Why isn't the Screen Picker working for me?
The EyeDropper API is a modern web technology and is not yet supported by all browsers. It works reliably in recent versions of Google Chrome, Microsoft Edge, and Opera. If the button doesn't work, you are likely using a browser (like Firefox or Safari) that has not implemented this feature yet. You can still use all other features of the color picker.
How can I create a color palette from a single color?
The HSL format is ideal for this task. After choosing a base color, you can easily create a monochromatic palette by adjusting only the Lightness value up (for lighter tints) and down (for darker shades). To create a more dynamic palette, try adjusting the Hue value by a fixed amount (e.g., add 180° for a complementary color, or add/subtract 30° for analogous colors) while keeping Saturation and Lightness relatively constant.

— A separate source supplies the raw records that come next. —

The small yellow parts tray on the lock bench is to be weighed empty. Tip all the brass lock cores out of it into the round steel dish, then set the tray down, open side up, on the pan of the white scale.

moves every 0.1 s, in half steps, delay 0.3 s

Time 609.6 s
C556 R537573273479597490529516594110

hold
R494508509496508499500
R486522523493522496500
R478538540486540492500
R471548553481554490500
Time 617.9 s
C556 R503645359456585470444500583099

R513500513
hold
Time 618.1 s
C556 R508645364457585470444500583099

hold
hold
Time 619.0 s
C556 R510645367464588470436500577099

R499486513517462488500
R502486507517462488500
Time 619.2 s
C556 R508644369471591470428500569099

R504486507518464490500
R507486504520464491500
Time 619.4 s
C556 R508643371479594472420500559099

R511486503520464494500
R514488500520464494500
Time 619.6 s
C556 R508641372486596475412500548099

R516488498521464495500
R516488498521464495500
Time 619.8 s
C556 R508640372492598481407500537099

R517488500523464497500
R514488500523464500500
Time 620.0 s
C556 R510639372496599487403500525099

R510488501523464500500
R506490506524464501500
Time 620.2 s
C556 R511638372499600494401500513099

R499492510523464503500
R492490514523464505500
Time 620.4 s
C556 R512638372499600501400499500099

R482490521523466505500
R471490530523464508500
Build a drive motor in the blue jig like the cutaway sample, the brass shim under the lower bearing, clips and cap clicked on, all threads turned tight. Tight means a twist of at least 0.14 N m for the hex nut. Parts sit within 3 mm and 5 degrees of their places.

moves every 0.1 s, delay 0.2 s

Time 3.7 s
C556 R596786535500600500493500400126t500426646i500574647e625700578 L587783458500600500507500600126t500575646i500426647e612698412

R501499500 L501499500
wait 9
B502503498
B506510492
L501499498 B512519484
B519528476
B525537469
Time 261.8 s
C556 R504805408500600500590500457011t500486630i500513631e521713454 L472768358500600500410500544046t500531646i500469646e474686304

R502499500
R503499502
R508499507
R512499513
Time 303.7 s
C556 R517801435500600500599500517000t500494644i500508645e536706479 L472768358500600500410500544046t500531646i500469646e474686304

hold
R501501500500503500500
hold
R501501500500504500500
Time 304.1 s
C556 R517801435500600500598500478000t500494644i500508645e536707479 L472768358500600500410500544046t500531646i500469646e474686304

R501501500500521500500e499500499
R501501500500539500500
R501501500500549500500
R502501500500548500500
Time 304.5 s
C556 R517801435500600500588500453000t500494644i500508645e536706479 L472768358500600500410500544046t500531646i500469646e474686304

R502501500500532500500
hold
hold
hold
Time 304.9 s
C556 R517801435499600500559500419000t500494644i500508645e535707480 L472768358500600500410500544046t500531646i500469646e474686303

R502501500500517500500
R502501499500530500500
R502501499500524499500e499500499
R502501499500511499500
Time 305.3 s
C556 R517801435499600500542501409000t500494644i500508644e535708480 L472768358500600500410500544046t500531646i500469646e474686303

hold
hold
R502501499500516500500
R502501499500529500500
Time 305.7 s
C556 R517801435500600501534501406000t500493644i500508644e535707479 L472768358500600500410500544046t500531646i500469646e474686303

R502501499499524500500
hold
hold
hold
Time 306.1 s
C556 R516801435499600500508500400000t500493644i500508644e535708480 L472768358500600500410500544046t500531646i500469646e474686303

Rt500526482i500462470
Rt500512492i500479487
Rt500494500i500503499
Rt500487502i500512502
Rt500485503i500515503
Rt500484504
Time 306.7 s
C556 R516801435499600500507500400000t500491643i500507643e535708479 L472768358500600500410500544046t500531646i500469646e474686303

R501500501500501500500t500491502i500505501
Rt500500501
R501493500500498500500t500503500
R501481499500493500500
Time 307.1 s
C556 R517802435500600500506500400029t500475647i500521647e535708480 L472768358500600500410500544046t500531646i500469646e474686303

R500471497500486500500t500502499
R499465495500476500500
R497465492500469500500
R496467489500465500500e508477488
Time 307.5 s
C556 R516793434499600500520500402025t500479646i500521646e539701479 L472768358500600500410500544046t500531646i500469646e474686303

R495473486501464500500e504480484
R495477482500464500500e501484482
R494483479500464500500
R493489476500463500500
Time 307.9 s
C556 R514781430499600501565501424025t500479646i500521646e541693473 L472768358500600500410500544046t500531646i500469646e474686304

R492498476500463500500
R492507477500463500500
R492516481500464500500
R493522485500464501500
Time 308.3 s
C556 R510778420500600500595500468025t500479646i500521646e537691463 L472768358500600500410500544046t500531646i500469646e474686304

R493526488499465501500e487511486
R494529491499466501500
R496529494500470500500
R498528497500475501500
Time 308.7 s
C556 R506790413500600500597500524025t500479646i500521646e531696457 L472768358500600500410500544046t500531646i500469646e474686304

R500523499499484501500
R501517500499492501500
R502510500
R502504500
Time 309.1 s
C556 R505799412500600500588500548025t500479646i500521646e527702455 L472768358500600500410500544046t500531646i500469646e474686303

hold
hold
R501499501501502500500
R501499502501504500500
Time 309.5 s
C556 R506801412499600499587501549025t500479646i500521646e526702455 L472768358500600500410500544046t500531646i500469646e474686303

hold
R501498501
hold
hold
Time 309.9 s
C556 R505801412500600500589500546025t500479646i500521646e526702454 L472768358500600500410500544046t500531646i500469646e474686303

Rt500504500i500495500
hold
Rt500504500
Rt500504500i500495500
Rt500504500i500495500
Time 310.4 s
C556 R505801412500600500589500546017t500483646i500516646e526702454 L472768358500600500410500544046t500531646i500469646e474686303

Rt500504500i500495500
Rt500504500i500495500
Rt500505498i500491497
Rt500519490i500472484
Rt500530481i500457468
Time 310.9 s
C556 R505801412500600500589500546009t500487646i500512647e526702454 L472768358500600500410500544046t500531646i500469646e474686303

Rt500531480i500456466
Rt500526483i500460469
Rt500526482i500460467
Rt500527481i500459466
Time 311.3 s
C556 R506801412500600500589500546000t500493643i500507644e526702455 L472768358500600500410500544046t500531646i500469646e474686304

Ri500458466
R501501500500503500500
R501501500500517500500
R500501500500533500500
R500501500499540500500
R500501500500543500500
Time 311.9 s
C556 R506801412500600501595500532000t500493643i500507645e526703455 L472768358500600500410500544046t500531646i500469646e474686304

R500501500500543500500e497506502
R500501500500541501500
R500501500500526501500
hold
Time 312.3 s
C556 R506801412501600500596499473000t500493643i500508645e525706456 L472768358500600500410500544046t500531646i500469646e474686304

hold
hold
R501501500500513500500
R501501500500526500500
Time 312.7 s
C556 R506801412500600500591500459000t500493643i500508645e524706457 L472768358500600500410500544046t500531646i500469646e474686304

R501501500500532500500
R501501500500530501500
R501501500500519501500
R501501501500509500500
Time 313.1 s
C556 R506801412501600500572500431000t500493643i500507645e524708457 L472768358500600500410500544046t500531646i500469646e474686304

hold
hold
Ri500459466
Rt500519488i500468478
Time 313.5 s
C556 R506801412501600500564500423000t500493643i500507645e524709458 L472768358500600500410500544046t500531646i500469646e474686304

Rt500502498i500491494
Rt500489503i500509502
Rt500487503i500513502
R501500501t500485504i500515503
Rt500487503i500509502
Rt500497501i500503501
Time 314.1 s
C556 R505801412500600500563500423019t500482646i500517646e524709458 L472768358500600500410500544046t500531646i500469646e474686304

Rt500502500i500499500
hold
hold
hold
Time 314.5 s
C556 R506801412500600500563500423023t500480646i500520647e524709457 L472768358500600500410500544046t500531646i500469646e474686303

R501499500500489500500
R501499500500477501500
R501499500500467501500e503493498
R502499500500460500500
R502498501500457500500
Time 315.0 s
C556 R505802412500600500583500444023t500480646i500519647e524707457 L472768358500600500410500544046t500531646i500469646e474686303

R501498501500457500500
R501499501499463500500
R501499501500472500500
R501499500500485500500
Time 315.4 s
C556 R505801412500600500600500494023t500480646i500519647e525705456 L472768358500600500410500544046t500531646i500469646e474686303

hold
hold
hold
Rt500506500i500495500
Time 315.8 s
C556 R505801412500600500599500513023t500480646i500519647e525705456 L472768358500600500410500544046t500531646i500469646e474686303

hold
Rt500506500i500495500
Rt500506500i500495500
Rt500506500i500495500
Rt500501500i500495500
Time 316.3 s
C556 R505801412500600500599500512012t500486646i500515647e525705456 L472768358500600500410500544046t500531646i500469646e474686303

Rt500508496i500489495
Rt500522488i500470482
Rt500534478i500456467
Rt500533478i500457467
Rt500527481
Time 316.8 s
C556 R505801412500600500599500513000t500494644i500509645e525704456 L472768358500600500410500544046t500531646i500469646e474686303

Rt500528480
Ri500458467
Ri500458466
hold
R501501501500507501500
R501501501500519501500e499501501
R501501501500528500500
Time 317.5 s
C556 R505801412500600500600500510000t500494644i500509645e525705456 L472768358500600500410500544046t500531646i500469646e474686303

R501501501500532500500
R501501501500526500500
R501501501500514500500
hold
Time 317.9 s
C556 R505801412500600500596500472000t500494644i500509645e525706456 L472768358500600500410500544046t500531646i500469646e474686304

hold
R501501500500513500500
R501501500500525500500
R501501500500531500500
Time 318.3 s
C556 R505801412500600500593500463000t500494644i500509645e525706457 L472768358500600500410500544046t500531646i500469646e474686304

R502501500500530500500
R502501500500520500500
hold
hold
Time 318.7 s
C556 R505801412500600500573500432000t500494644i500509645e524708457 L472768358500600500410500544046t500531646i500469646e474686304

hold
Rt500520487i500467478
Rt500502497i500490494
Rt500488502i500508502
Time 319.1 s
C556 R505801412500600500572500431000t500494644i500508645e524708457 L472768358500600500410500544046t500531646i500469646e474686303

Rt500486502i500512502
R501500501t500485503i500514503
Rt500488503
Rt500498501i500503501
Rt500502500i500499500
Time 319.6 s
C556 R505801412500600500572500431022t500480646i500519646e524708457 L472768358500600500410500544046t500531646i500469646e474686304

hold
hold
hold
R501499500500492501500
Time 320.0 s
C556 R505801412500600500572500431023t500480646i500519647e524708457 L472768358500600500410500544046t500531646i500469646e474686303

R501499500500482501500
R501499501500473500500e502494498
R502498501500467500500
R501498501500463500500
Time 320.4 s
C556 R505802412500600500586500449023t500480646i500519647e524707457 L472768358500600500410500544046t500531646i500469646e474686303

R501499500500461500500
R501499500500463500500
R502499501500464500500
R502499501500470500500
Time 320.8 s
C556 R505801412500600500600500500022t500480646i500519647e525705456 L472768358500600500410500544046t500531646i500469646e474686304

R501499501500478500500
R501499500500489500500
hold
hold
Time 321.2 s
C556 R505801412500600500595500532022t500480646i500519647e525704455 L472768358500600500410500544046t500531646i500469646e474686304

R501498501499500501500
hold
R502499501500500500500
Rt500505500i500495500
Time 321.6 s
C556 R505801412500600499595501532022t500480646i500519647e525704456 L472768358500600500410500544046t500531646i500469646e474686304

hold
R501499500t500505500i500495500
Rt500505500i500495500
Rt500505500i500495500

What are "web-safe" colors and are they still relevant?
Web-safe colors refer to a specific palette of 216 colors that were guaranteed to display consistently on old 8-bit computer monitors, which could only show 256 colors at a time. In the 1990s and early 2000s, using these colors was crucial for design consistency. Today, this concept is largely historical. Modern devices can display millions of colors (24-bit "true color"), so designers are no longer restricted to this limited palette.